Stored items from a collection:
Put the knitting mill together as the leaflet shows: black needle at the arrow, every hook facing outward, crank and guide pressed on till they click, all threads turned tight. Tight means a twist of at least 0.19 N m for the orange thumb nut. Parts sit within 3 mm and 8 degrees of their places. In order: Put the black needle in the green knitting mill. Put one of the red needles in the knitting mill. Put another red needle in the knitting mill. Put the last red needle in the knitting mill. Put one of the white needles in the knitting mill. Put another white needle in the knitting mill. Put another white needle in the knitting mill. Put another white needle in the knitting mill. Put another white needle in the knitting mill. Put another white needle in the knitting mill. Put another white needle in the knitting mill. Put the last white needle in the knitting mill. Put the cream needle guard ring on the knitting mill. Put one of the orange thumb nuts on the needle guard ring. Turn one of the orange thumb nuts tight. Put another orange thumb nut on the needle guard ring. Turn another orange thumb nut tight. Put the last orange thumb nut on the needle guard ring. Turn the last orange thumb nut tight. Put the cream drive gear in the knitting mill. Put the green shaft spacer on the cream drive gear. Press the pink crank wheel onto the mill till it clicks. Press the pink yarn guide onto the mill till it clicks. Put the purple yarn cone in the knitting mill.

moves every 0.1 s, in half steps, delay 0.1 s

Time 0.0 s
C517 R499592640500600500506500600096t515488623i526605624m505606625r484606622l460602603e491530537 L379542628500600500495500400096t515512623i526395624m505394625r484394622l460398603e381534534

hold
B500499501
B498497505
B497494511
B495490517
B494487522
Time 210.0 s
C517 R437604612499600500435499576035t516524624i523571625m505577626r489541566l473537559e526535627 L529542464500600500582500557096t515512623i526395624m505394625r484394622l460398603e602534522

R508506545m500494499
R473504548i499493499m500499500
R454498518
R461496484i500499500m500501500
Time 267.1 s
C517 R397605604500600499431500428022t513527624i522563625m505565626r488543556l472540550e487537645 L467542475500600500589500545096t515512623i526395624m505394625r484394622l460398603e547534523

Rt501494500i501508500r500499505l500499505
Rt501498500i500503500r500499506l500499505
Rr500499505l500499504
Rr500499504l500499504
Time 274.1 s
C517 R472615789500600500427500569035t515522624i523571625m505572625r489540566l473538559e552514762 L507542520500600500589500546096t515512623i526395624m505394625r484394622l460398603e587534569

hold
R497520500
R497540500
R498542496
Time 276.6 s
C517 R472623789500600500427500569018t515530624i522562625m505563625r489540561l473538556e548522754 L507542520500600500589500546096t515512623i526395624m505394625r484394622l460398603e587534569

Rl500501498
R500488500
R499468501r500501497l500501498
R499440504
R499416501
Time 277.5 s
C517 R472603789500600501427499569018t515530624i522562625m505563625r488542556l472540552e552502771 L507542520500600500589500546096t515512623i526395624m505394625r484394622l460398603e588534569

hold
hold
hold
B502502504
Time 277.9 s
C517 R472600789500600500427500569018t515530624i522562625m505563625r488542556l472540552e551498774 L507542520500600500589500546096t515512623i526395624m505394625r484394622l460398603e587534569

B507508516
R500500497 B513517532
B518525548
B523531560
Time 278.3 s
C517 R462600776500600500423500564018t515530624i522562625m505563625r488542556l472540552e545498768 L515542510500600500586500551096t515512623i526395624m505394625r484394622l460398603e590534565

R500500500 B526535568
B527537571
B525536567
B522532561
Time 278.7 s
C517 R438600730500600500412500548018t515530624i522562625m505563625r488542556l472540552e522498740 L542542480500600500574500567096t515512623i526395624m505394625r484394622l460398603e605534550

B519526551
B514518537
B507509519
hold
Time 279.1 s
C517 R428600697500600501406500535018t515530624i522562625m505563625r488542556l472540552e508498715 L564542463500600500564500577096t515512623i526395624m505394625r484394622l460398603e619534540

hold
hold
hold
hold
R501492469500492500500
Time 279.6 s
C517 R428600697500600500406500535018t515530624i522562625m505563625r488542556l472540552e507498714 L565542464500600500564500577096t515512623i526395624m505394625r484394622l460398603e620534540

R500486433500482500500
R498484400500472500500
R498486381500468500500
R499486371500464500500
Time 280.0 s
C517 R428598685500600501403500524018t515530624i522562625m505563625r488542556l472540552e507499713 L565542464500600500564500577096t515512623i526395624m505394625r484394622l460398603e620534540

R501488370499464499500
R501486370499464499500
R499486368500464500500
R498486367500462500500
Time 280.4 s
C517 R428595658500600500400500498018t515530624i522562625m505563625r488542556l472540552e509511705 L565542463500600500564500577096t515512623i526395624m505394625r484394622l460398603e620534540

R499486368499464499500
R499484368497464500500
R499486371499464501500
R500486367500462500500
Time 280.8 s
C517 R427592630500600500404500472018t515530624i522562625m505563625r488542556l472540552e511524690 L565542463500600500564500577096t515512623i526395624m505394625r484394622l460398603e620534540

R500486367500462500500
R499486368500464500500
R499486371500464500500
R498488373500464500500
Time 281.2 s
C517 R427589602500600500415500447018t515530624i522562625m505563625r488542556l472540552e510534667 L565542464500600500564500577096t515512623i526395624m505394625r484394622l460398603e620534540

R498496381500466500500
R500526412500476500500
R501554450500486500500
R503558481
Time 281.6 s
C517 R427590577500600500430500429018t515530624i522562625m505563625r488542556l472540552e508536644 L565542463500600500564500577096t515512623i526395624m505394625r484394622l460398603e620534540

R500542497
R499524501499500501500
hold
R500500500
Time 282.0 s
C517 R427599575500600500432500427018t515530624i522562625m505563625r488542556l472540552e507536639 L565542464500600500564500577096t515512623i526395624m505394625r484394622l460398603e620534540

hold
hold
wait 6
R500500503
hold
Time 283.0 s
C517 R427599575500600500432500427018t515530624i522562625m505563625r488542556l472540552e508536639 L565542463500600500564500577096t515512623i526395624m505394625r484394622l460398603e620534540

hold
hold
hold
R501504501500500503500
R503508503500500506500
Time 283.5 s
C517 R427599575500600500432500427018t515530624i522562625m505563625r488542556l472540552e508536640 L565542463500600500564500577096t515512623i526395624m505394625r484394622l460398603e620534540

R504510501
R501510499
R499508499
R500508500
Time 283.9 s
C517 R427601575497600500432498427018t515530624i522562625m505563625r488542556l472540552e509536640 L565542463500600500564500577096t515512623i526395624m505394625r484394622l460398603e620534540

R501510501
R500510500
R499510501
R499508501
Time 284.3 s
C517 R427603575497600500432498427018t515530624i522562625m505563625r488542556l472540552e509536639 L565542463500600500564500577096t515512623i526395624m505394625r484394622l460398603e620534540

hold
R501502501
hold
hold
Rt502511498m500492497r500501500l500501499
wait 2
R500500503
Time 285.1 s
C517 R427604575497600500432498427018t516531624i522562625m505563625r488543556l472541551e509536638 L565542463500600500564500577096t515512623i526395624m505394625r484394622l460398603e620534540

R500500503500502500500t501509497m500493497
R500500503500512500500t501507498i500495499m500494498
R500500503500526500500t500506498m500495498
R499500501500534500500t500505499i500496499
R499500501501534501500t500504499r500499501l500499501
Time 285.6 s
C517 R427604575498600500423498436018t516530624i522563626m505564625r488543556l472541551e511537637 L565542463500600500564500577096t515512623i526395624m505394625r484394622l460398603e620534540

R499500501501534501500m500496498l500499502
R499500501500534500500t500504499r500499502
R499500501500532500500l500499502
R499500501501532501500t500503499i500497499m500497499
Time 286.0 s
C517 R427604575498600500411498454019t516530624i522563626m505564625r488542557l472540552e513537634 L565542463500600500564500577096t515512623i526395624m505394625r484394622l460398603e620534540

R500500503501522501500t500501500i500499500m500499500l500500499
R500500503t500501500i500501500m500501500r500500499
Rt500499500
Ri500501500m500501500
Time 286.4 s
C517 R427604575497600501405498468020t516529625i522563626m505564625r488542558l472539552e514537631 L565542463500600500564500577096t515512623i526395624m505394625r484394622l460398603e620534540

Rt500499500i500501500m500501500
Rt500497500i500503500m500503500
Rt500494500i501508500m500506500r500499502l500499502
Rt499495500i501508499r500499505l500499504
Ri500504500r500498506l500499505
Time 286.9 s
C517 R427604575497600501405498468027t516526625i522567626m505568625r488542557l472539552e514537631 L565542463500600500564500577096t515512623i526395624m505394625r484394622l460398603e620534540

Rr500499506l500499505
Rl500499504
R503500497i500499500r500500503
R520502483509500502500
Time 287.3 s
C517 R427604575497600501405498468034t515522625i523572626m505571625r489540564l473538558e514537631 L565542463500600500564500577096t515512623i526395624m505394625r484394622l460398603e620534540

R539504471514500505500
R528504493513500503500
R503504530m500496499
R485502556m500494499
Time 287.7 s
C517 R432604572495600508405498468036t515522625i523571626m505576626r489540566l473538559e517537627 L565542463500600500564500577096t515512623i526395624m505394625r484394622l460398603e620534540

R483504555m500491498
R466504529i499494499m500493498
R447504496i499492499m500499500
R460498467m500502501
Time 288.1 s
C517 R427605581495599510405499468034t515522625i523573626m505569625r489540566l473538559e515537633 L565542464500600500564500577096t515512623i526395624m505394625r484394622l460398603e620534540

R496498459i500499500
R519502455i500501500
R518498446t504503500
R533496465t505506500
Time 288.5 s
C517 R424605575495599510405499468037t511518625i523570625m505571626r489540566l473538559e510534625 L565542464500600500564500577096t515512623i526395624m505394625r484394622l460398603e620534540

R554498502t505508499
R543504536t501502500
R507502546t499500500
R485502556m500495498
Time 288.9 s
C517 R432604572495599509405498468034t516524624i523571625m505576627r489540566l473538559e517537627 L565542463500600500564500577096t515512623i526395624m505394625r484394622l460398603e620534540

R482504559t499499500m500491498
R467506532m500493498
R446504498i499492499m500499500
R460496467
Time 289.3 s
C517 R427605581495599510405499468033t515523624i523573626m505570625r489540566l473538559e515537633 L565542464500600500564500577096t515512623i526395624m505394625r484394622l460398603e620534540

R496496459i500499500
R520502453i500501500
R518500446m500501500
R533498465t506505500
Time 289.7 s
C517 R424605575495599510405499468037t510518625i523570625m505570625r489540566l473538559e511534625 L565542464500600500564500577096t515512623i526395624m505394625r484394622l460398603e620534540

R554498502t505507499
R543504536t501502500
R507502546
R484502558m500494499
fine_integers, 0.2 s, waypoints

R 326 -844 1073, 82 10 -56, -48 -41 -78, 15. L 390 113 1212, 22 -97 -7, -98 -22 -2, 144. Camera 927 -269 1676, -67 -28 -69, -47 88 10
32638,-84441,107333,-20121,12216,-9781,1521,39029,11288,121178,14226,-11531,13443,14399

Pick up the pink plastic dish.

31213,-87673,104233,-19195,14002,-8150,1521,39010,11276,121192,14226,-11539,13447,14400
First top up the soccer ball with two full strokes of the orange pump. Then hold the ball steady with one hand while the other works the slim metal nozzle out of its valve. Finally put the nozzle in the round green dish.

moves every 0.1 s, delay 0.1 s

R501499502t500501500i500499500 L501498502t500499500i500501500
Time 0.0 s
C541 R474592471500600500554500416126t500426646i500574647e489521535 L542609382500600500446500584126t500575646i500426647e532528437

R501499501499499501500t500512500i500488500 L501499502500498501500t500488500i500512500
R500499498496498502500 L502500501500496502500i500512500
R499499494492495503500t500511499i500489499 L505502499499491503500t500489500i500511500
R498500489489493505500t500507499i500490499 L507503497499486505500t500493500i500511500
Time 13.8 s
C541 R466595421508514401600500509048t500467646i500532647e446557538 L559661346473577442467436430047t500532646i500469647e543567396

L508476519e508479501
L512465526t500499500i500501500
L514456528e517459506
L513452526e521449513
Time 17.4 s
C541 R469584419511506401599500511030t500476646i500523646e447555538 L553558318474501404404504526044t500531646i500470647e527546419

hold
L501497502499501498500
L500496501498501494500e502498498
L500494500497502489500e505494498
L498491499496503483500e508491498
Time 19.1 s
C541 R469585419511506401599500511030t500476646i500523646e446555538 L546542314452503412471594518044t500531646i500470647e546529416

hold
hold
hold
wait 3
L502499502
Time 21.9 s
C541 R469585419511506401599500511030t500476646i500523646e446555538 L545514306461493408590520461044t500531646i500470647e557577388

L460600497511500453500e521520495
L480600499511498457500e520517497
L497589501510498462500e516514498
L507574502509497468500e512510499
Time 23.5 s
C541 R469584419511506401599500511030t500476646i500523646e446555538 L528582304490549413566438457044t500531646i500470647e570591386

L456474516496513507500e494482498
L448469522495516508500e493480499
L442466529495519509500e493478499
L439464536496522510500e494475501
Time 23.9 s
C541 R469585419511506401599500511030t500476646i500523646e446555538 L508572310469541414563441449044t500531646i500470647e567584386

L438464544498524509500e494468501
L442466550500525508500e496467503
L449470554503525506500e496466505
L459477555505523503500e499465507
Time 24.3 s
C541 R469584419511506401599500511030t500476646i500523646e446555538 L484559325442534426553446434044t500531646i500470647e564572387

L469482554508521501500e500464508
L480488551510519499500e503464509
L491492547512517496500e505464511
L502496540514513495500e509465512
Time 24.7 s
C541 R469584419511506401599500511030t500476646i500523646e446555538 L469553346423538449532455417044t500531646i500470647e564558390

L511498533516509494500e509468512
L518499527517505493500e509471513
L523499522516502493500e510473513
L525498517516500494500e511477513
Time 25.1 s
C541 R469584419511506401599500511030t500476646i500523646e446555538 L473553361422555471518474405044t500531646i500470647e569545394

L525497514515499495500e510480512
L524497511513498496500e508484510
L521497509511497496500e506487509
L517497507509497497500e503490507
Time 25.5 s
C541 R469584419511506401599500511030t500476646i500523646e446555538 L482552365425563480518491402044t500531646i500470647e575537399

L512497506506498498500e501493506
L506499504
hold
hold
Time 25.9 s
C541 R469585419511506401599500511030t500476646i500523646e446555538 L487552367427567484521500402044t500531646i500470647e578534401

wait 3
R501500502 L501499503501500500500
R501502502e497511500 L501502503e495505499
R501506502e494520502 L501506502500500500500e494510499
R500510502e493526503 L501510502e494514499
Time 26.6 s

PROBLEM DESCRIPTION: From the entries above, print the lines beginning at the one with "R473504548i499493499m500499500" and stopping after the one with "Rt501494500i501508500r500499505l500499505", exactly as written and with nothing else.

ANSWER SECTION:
R473504548i499493499m500499500
R454498518
R461496484i500499500m500501500
Time 267.1 s
C517 R397605604500600499431500428022t513527624i522563625m505565626r488543556l472540550e487537645 L467542475500600500589500545096t515512623i526395624m505394625r484394622l460398603e547534523

Rt501494500i501508500r500499505l500499505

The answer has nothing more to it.